The backbone of control engineering is the assumption of a reasonably reliable, reasonably simple dynamical system with inputs and outputs. We have to believe that the behavior of the thing we want to steer is consistent enough so that whatever we design in the lab will work on the road.
Now, what exactly do I need to know about this reliably consistent dynamical system to get it to do what I want to do? You want a model of the system that is rich enough to describe everything you might ever see, but small enough so that you can computationally derive control policies and, perhaps, performance guarantees. Simpler system descriptions yield simpler state-estimation and control-design algorithms, both online and offline. What’s the right balance between modeling precision and simplicity? This is the question of system identification.
System identification is the natural place where machine learning and statistics meet control engineering. You need to either estimate parameters of models you believe are true or build predictions of how the system will respond to a string of inputs. What sorts of statistical infrastructure you need varies on your control engineering task
Sometimes you really believe that for all intents and purposes, the system behavior is captured by simple differential equations. An object falling in space without friction will obey Newton’s laws. To identify this system, you just need to measure the object’s mass. Easy peasy.
For more complicated mechanical systems, like quadrotors or simple, slow-moving wheeled vehicles, you still can get away with relatively simple modeling where the geometry of the problem gives you a nice differential equation with a few parameters determined by the build of your drone. In these cases, where you don’t need particularly high performance, you need only break out the ruler to scale to guestimate all of the parameters.
Sometimes you can’t determine the parameters from simple measurements, as environmental conditions dictate their values. For example, coefficients of friction might depend on temperature and the particulars of the flooring. Now you can find the parameters by repeatedly testing your system and running a nonlinear regression to minimize the input-output error.

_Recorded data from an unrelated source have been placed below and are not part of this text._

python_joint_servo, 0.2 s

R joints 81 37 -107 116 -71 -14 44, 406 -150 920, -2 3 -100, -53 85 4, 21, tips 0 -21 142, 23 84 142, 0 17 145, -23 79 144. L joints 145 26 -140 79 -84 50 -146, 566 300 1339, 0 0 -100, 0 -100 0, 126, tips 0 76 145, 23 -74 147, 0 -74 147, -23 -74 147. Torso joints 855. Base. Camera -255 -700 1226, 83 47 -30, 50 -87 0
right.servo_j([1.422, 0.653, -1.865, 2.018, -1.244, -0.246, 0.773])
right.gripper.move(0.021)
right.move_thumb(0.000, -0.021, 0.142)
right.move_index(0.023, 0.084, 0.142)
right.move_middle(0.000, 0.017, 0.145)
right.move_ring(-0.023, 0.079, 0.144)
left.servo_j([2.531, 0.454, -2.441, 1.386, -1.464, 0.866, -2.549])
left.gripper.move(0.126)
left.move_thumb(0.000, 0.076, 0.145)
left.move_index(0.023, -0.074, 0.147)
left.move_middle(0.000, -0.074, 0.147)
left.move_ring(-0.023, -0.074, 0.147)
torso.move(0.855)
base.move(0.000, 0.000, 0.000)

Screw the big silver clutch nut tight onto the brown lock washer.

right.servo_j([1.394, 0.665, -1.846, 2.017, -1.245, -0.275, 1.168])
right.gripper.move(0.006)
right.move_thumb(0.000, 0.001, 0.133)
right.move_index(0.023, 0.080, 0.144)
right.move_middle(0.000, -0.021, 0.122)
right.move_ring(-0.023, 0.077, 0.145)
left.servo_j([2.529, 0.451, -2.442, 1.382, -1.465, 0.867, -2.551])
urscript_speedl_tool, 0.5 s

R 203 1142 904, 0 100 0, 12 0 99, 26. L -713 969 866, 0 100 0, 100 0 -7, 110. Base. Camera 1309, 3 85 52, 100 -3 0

As your problem gets even more complicated, maybe you don’t want to bother building a sophisticated simulator and would be perfectly fine with a “black-box” prediction of outputs from inputs. We’ve developed a zoo of methods to do this sort of prediction. The simplest are the “ARMAX” models, which predict outputs as a linear combination of the past inputs and outputs. You can fit these using least squares. If you want to be fancy, you can even compute nice “state-space” models from these linear ARMAX models, using a family of methods that are called subspace identification. This will yield smaller models and simplify your control synthesis problem.
On the other hand, you can go in a completely different direction and make your time-series predictor nonlinear. You can use a neural network to predict the next output from your history. If you want to get extra fancy, throw a transformer at the problem. I’m sure this will work great and build the best simulator without knowing anything about the problem at all.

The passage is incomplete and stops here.